Emo Philips

Emo Philips is an American comedian famous for his eccentric appearance, surreal humor, and the bizarre cadence of his voice in the delivery of his lines.

E=MO² (1985)


  • Always remember the last words of my grandfather, who said: "A truck!"

  • How many people here have telekinetic powers? Raise my hand.

  • I was walking down Fifth Avenue today and I found a wallet, and I was gonna keep it, rather than return it, but I thought: "Well, if I lost a hundred and fifty dollars, how would I feel?" And I realized I would want to be taught a lesson.

  • New York's such a wonderful city. Although I was at the library today. The guy was very rude. I said, "I'd like a card." He says, "You have to prove you're a citizen of New York." So I stabbed him.

  • People come up to me... concerned... that I'll reproduce.

  • When I was a kid my parents used to tell me, "Emo, don't go near the cellar door!"
    One day when they were away, I went to the door and opened it... and I saw birds and trees...

  • When I was a kid, I used to pray every night for a new bicycle. Then I realized that the Lord, in his wisdom, doesn't work that way. So I just stole one and asked him to forgive me!

  • When I was ten, my family moved to Downer's Grove, Illinois. When I was twelve, I found them.

  • You know what I hate? Indian givers... no, I take that back.

  • You know, at parties, people always ask, "Where were you when Kennedy was shot?" Well, I don't have an alibi!

A Fine How Ya Do

  • Probably the toughest time in anyone's life is when you have to murder a loved one. Other than that, though, it's been a good day.
    • Opening line

  • I ran three miles today... finally I said, "Lady, keep your purse."

  • People come up to me and say, "Emo, do people really come up to you?"

  • The IRS sent back my tax return saying I owed $800. I said, "If you'll notice, I sent a paper clip with my return. Given what you've been paying for things lately, that should more than make up the difference."

  • Well, my brother says "hello"! So, hooray for speech therapy.

  • Ambiguity — the Devil's volleyball.

Track Two + Track Two continued

  • I always wanted a beautiful loving wife and she always wanted to be a citizen.

  • I used to be scared of pretty girls, until one confessed they're just as scared of me.
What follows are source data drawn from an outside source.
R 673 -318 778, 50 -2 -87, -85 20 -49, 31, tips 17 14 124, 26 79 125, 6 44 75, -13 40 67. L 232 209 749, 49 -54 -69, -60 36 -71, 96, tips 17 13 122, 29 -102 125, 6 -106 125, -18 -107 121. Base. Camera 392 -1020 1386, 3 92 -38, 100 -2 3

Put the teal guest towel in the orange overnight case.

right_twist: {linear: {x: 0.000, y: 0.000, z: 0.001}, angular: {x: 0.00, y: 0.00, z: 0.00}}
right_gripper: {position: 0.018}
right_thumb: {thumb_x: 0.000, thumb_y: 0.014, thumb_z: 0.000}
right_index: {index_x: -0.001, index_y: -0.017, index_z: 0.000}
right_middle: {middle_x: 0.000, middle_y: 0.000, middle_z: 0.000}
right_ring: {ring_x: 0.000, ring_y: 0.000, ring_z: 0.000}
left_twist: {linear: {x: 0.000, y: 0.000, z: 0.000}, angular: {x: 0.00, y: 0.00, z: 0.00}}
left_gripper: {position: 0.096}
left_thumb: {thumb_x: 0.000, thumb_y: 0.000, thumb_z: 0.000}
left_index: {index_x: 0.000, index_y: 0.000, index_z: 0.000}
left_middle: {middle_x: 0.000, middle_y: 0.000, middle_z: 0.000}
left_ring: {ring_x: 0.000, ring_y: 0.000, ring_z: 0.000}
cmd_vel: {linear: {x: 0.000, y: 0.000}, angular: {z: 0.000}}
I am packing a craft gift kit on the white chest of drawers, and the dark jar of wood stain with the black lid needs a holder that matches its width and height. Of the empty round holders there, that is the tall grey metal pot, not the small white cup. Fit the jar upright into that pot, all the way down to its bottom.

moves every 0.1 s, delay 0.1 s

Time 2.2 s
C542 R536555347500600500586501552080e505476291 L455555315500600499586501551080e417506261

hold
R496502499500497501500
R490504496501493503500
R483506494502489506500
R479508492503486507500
  • My girlfriend always giggles during sex. No matter what she's reading.

GQ Magazine - 75 Funniest Jokes of All Time (June 1999)

  • I got into a fight one time with a really big guy, and he said, "I'm going to mop the floor with your face." I said, "You'll be sorry." He said, "Oh yeah? Why?" I said, "Well, you won't be able to get into the corners very well." (55)

  • I discovered my wife in bed with another man and I was crushed. So I said, "Get off of me, you two!" (54)

  • I was walking across a bridge one day and I saw a man standing on the edge, about to jump off. So I ran over and said,
"Stop! Don't do it!"
"Why shouldn't I?" he said.
"Well, there is so much to live for."
"Like what?"
"Well, are you religious?"
He said yes.
I said, "Me too! Are you Christian or Buddhist?"
"Christian."
"Me too! Are you Catholic or Protestant?"
"Protestant."
"Me too! Are you Episcopalian or Baptist?"
"Baptist."
"Wow, me too! Are you Baptist Church of God or Baptist Church of the Lord?"
"Baptist Church of God."
"Me too! Are you Original Baptist Church of God or are you Reformed Baptist Church of God?"
"Reformed Baptist Church of God."
"Me too! Are you Reformed Baptist Church of God, reformation of 1879, or are you Reformed Baptist Church of God, reformation of 1915?"
He said, "Reformed Baptist Church of God, reformation of 1915."